Zum historischen Hintergrund der "Schwabengängerei"
Die "Schwabengängerei", die seit dem 16. Jahrhundert praktiziert
wurde, fand ihren Höhepunkt Anfang des 20. Jahrhunderts. Die
unbeschreibliche Not vieler kinderreicher Bergbauernfamilien förderte
diese Sklavenzüge. Es bedeutete einen Esser weniger und einen mageren
Lohn. Bis in die dreißiger Jahre gingen bis zu 5.000 Bauernkinder aus
Tirol, Vorarlberg und Graubünden jährlich als billige Saisonarbeiter
in den Dienst nach Oberschwaben, wo ein enormer Arbeitskräftemangel
herrschte. Auf dem Gesindemarkt wurden die meist Sieben- bis
14-Jährigen für Dienste, hauptsächlich in der Landwirtschaft,
angeboten. Für die meisten bedeutete es zumindest für ein paar Monate
eine tägliche warme Mahlzeit.

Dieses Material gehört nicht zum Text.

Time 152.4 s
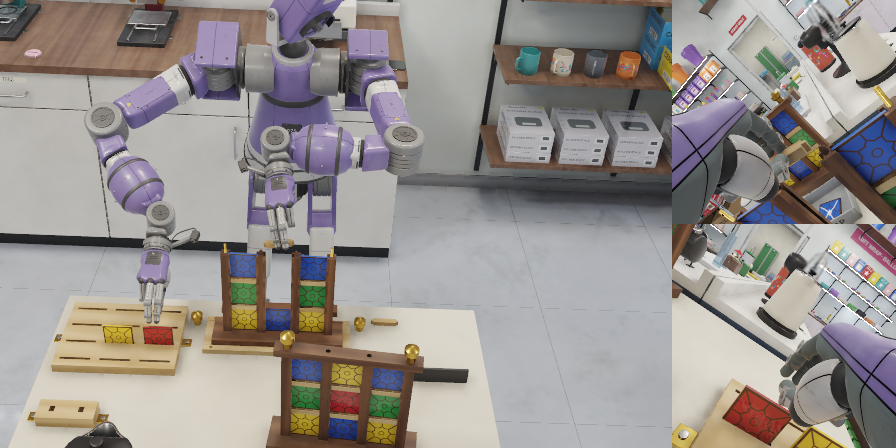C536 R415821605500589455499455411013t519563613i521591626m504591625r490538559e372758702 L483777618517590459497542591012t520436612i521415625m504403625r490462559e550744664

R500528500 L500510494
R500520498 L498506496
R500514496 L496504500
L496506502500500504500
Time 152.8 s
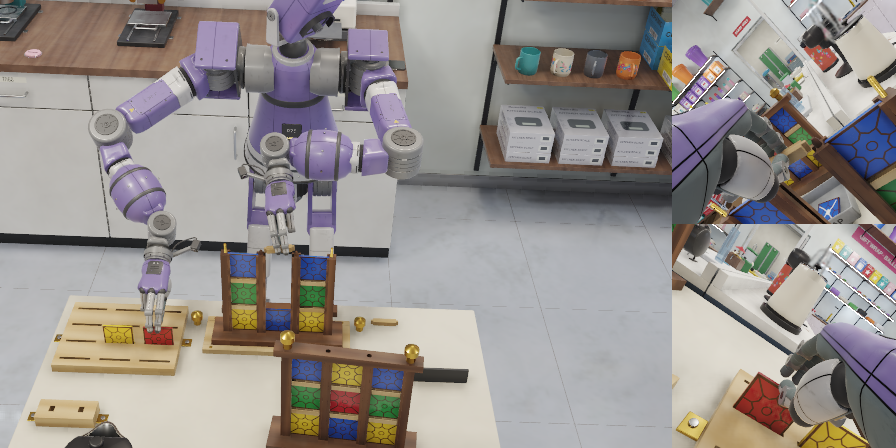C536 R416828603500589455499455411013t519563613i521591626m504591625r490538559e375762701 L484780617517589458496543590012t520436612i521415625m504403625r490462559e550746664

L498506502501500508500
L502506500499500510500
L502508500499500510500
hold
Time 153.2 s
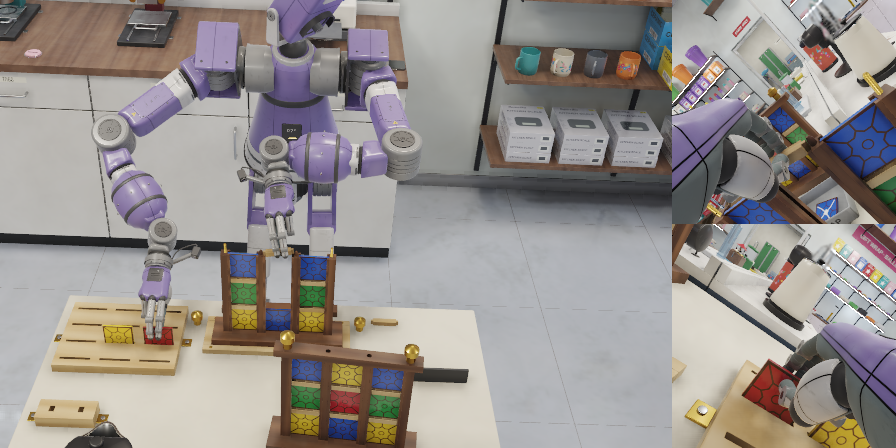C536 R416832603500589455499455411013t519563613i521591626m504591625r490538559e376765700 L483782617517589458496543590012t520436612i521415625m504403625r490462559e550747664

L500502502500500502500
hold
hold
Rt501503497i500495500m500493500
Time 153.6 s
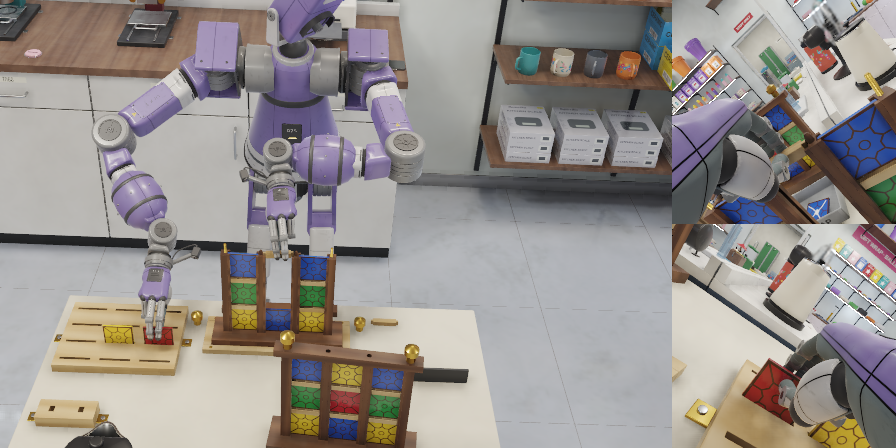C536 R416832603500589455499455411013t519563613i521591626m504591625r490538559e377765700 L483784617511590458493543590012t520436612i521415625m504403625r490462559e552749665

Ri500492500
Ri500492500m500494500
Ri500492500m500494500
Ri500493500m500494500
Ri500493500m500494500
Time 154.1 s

Dafür waren sie der Willkür des
Arbeitgebers hoffnungslos ausgesetzt. Während Kinderarbeit in der
Industrie für Kinder unter zwölf Jahren ab 1878 verboten wurde, blieb
sie in der Landwirtschaft bis 1960 "unbegrenzt erlaubt". Auf Grund
von Schilderungen teilweise noch heute lebender "Schwabenkinder"
konnte die Schwabengängerei sehr authentisch dokumentiert werden.
"Ich habe für diesen Film selbstverständlich viel recherchiert",
erzählt Regisseur Jo Baier. "Ich habe mit Augenzeugen gesprochen,
darunter war einer, der sogar noch bis 1940 ein Schwabengeher war",
erzählt Baier. "Abmarsch für die Schwabenkinder war jedes Jahr der
Josefitag, der 19. März. Die Kinder blieben dann über die Weide- und
Erntezeit, bis Ende Oktober, dann ging es nach Hause zurück."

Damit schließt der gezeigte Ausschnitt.